What is Scalability in Cloud Computing

How does a CTO determine which data should go to hot cloud storage, and which to cold data storage? How can companies control their growing amount of data, and the escalating costs that come with it? And how can data storage methods benefit from observability solutions and tools?

These questions, and more, were addressed during our webinar, titled What Does a CTO Do When a 60PB Hadoop Cluster Devours the IT Budget? It featured Chuck Yarbrough, Senior Director of Product Marketing at Hitachi Vantara, and our very own Pepperdata Field Engineer Alex Pierce. Here is a look at some of what was discussed.

The Challenges of Data Storage Methods

Yarbrough, for the better part of his career, has encountered various challenges involving data storage methods in the industry. He recalls how deciding the amount of data he could make available for apps and developers was a constant back-and-forth during his previous stint as a data warehouse manager in Silicon Valley.
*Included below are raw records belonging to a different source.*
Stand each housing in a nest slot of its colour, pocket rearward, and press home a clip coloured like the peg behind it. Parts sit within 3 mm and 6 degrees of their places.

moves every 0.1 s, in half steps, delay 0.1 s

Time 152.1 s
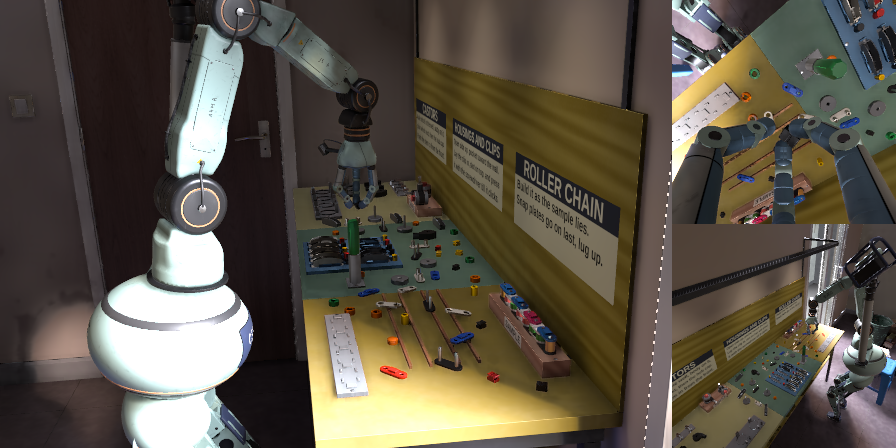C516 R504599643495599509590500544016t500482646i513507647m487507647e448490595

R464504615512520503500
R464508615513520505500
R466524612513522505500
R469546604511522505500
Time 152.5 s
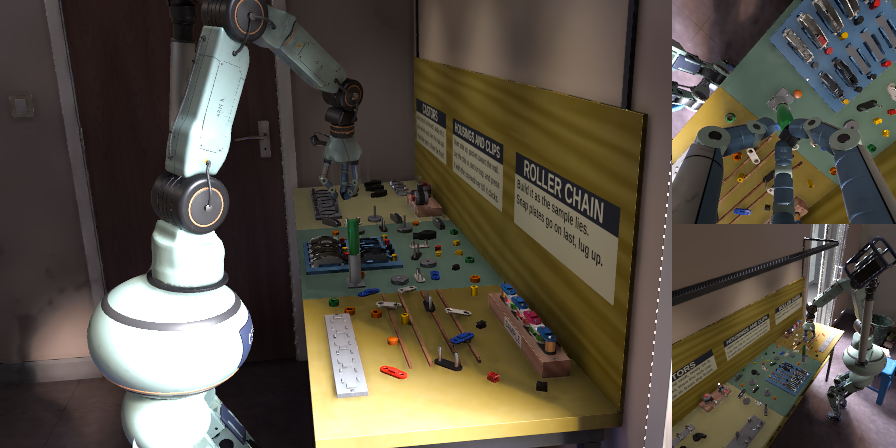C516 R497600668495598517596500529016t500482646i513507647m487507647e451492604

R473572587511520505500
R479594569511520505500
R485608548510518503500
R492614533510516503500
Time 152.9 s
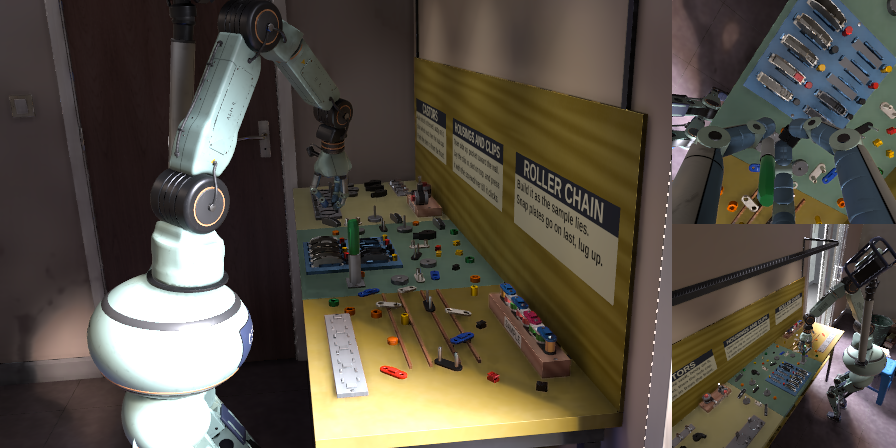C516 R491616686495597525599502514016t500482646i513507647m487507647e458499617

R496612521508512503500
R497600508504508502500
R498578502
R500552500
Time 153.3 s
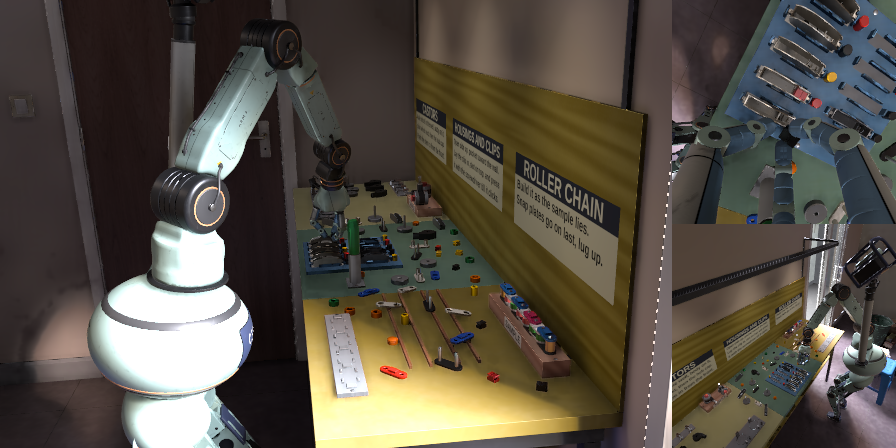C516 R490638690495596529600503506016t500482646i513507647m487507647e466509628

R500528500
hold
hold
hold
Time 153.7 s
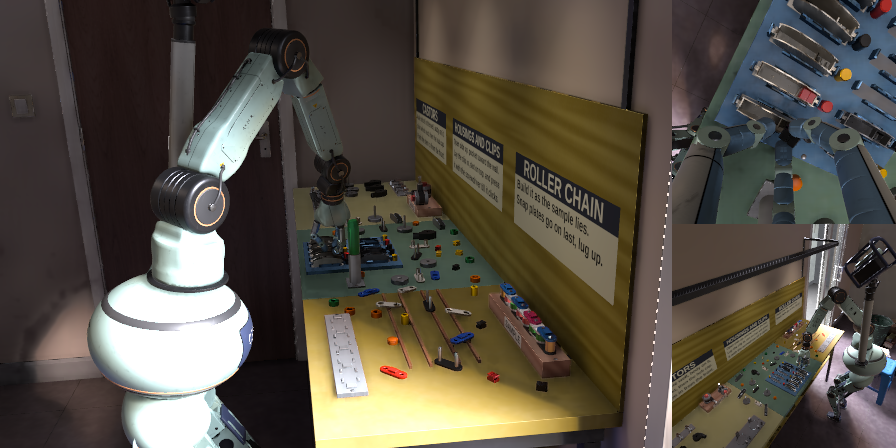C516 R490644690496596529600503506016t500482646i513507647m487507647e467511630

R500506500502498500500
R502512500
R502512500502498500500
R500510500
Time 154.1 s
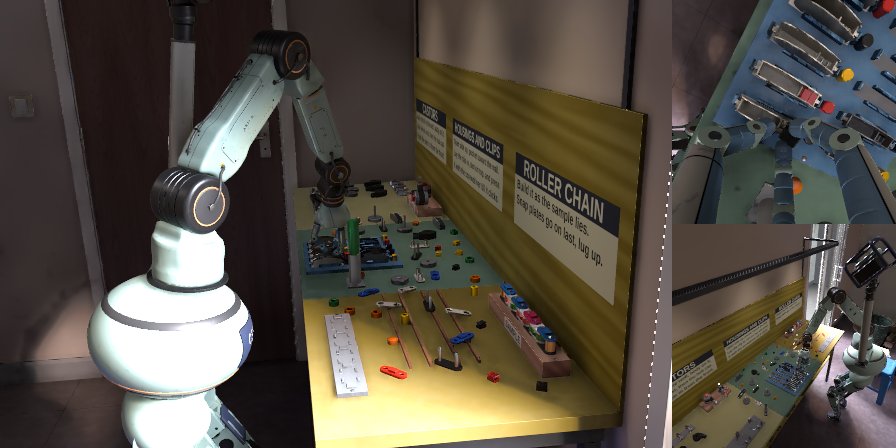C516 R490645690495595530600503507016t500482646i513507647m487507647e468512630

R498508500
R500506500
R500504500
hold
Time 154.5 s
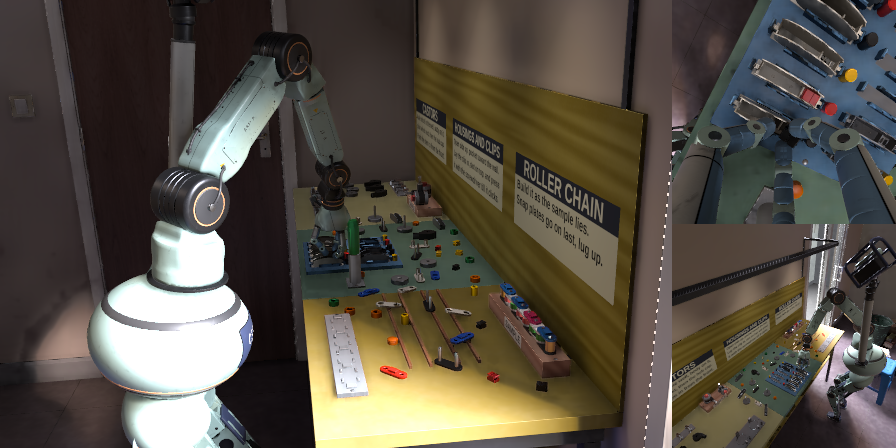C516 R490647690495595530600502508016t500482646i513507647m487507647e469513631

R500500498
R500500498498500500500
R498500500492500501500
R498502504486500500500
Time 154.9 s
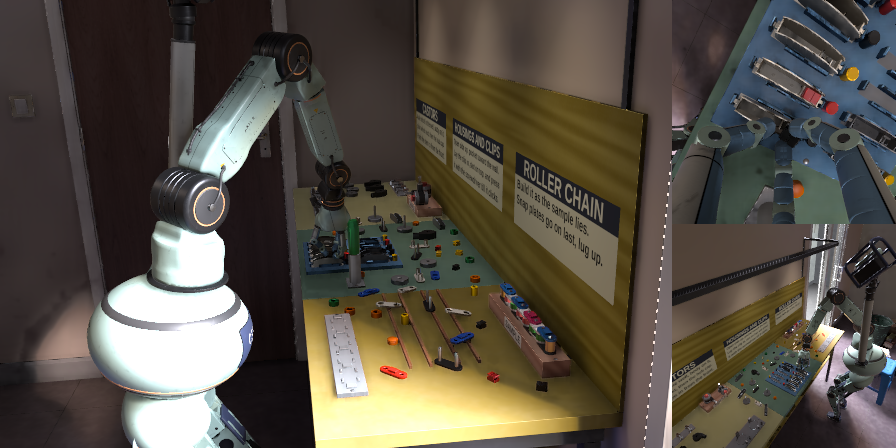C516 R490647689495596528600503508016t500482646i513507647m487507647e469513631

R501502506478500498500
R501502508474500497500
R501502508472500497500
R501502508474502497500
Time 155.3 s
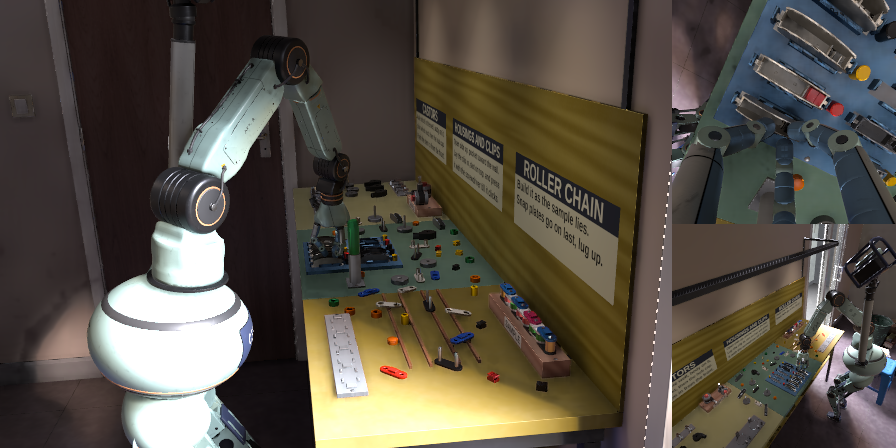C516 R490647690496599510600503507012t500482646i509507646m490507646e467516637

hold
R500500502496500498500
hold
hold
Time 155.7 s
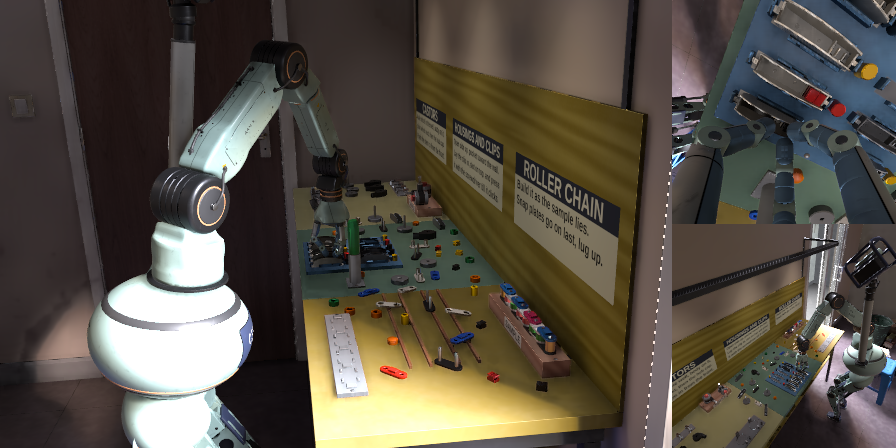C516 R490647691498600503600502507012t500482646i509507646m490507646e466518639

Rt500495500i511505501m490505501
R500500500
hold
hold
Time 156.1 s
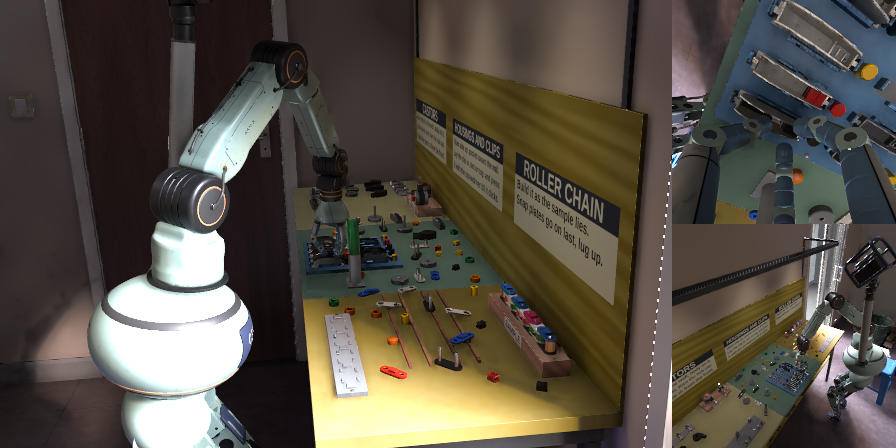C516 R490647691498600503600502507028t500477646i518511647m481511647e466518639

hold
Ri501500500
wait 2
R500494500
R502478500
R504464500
“Business users always wanted more. Inevitably we’d say, ‘You could only have three years’ worth of data, and that’s it. And they’d be like, ‘Well, no, I need seven.’ And you argue about it, but the reality is there were limitations,” Yarbrough says.

Big data and the advent of Hadoop really enabled the industry to go way beyond the limitations of prior architectures. However, with this advancement comes another challenge: cost optimization.

“It [Hadoop and big data] enabled a mass change in the industry so that we could scale to areas that we hadn’t been able to before,” says Yarbrough. “But that leaves us here now, where we’re talking about lots of data, 60 petabytes of data, literally eating the budget. The cost began to get pretty big,” he adds.

Determining data temperature is proving to be a challenge now, as well. Before, when data became “cold” (or infrequently accessed), companies could just decide to store that data offline because of limited storage capacities. Often, they would base it on the age of the data.